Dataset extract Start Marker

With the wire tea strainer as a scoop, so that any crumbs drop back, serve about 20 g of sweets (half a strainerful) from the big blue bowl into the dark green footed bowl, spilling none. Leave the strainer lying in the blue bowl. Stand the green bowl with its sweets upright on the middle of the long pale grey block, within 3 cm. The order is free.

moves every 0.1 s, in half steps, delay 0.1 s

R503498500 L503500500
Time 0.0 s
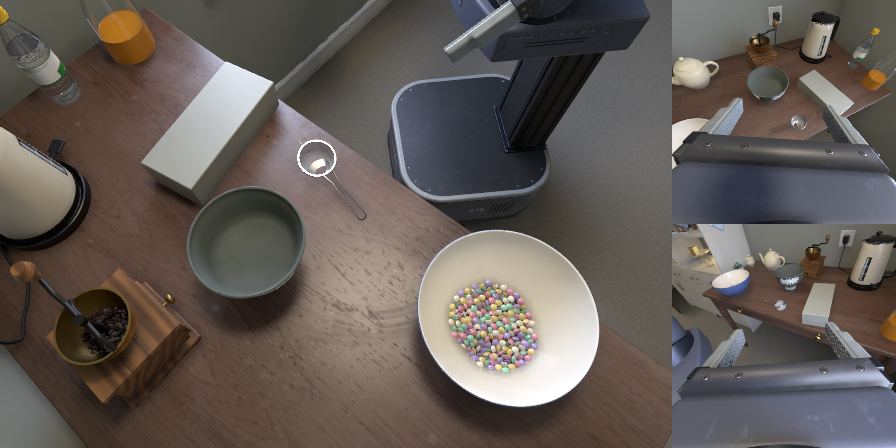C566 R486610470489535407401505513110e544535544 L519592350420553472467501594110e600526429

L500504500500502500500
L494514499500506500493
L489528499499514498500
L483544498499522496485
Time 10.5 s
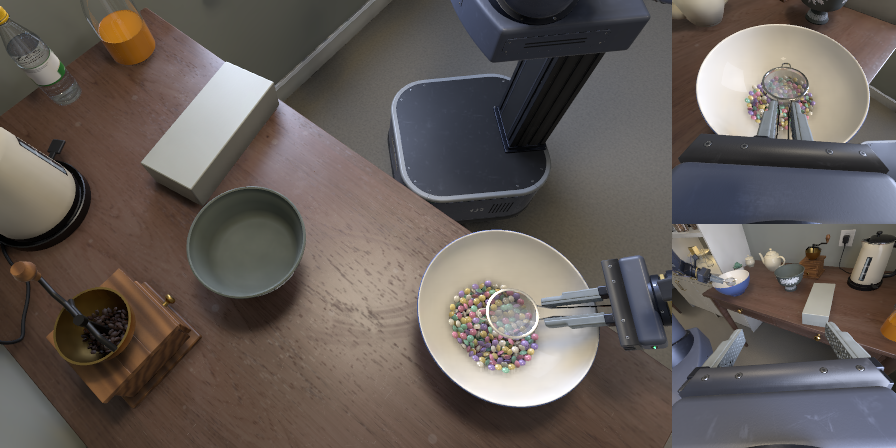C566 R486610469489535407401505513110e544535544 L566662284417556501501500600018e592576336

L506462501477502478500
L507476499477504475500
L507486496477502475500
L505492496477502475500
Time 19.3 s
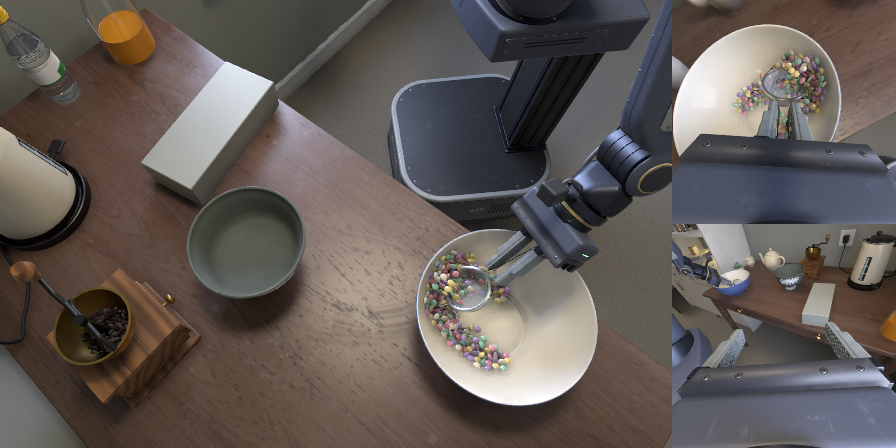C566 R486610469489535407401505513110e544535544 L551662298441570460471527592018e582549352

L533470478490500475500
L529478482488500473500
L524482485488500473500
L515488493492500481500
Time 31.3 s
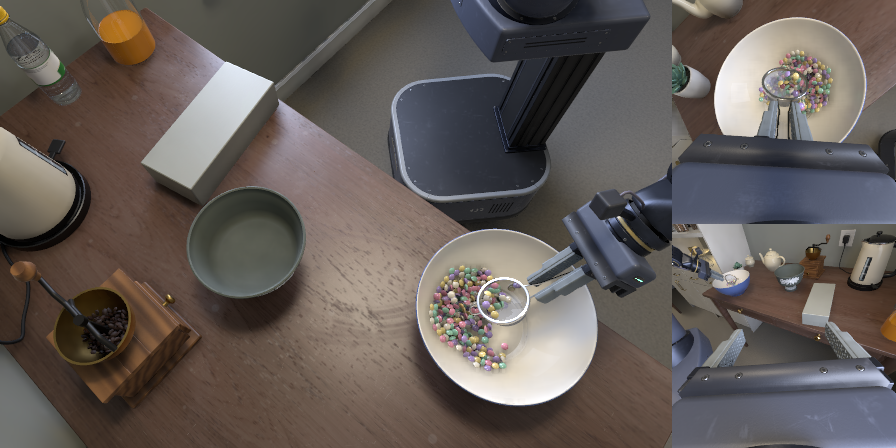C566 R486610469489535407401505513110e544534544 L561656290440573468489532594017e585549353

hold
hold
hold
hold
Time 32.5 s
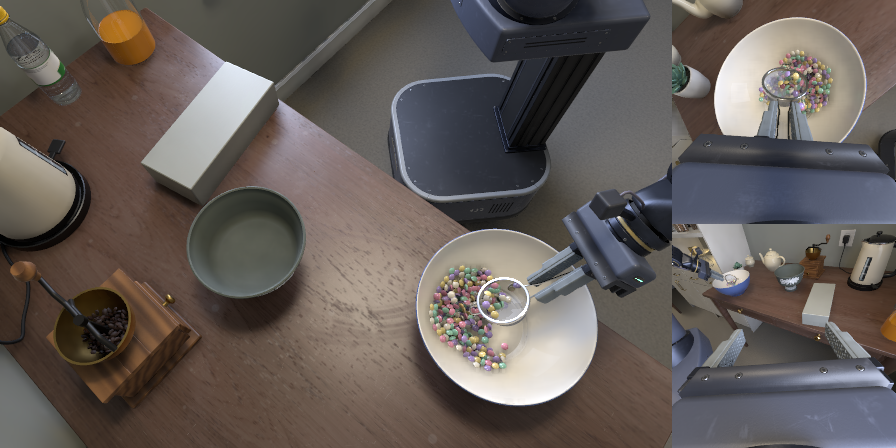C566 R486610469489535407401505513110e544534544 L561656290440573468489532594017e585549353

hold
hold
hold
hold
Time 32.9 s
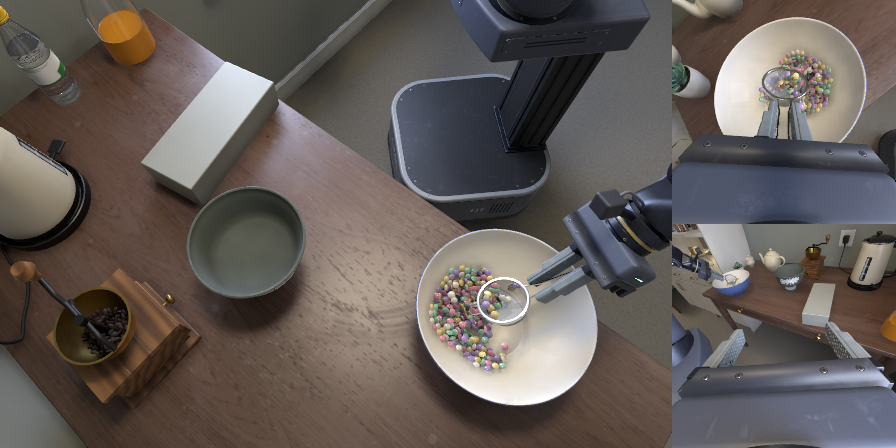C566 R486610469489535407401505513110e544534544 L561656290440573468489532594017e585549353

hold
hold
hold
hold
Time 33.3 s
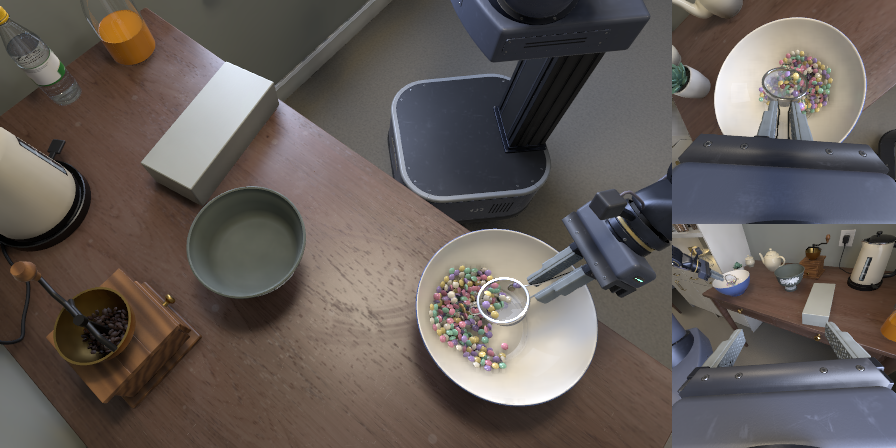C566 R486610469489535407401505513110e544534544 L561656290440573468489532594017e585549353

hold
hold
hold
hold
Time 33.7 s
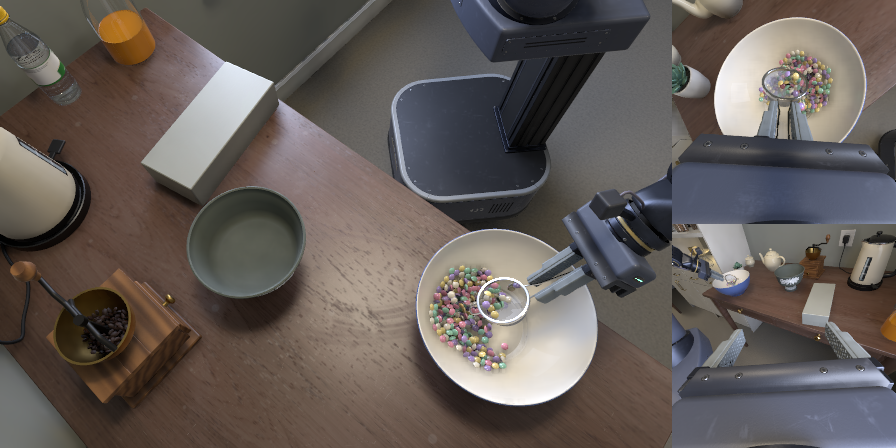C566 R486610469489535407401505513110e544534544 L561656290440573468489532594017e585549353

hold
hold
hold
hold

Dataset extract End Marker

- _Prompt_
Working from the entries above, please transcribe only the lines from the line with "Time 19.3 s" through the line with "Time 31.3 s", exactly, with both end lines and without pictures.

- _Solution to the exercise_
Time 19.3 s
C566 R486610469489535407401505513110e544535544 L551662298441570460471527592018e582549352

L533470478490500475500
L529478482488500473500
L524482485488500473500
L515488493492500481500
Time 31.3 s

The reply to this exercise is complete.